Saturday, February 22, 2014

Amarakka Thoran or Broad Beans / Sem Sabzi

Continuing with dishes from my mom's kitchen, today's recipe is Amarakka Thoran. Amarakka is known as Broad Beans in English and Sem in Hindi. This vegetable is from the green beans family but is flat and broad and about 3 to 4 inch long. In Malayalam, the two beans - cluster beans / gavar and broad beans / sem is so similar in name - kothavarakka and amarakka, that people confuse one for the other and vice versa. I am one of those people, and everytime I have to mention one of these beans I say both kothavarakka and amarakka in a questionning tone and my mom corrects me. At home, there is no question of mentioning this since my husband does not eat either of them and hence is not bought at all.
 
So today, I bring my mother's recipe for Amarakka Thoran. Thoran is basically any vegetable prepared with fresh grated coconut.
Ingredients
Amarakka / Broad Beans / Sem - 250 gms
Green chilli - 2
Curry leaves - a sprig
Turmeric pwd - 1/2 tsp
Mustard seeds - 1/2 tsp
Dry red chilli - 2
Coconut, grated - 1/4 cup
Oil - 2 tsp
Salt as per taste
Cut the ends of the amarakka / broad beans / sem and wash it well.

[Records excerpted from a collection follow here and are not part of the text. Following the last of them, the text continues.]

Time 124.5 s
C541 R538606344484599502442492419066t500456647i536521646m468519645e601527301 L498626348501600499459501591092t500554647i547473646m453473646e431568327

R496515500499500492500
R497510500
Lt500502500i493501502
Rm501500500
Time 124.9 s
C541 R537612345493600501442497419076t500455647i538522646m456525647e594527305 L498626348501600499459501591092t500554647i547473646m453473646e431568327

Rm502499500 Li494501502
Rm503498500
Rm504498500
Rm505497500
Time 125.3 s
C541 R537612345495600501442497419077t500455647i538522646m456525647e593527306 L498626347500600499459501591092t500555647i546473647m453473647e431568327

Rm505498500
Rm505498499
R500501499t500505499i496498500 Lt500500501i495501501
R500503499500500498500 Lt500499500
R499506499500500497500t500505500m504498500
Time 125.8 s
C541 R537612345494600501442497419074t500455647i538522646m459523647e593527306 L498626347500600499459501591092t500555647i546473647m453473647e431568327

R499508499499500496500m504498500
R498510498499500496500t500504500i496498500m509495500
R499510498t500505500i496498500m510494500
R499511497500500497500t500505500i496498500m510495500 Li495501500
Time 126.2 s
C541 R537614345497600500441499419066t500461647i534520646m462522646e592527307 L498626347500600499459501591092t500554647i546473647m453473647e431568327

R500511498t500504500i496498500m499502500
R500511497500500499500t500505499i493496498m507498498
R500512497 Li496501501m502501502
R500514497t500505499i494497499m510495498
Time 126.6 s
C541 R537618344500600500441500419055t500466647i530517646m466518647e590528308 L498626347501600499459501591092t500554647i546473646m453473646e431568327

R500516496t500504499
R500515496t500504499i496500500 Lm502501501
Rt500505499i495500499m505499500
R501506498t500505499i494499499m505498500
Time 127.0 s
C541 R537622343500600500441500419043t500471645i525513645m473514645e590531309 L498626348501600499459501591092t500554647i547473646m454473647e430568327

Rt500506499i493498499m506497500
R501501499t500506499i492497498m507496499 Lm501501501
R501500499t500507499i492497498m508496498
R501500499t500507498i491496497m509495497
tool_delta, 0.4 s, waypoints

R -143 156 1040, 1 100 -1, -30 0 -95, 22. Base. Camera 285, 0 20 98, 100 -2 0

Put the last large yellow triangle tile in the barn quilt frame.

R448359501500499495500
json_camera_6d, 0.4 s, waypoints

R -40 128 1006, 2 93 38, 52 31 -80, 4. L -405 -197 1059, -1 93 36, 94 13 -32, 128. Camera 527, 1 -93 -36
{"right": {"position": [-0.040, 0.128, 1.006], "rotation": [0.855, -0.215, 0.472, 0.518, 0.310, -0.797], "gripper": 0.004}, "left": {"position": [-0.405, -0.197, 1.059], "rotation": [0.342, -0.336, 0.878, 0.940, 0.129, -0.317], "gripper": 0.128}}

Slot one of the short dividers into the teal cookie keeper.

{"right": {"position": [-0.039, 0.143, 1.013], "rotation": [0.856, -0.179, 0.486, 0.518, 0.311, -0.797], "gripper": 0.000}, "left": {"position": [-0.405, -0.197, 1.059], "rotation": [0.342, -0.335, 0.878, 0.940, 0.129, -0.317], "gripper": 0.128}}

Dry and then chop them in 1/4 inch pieces.
 
Heat a kadai or pan and add oil. When the oil is hot add the mustard seeds and let it splutter. Then add the broken dry chillies and stir a couple of times. To this, add the chopped amarakka / broad beans / sem pieces along with turmeric powder, green chilli, curry leaves and a little salt and mix well. Add a few tablespoons water and cover with deep plate and add some water in it and cook on low heat. Uncover the lid after about 8 to 10 minutes to check if there is sufficient water to cook the vegetable and stir and let it cook. When the vegetable is almost done add the grated coconut and stir and cook till done. This allows the amarakka to absorb the coconut flavor. Take off the heat and keep covered till ready to serve.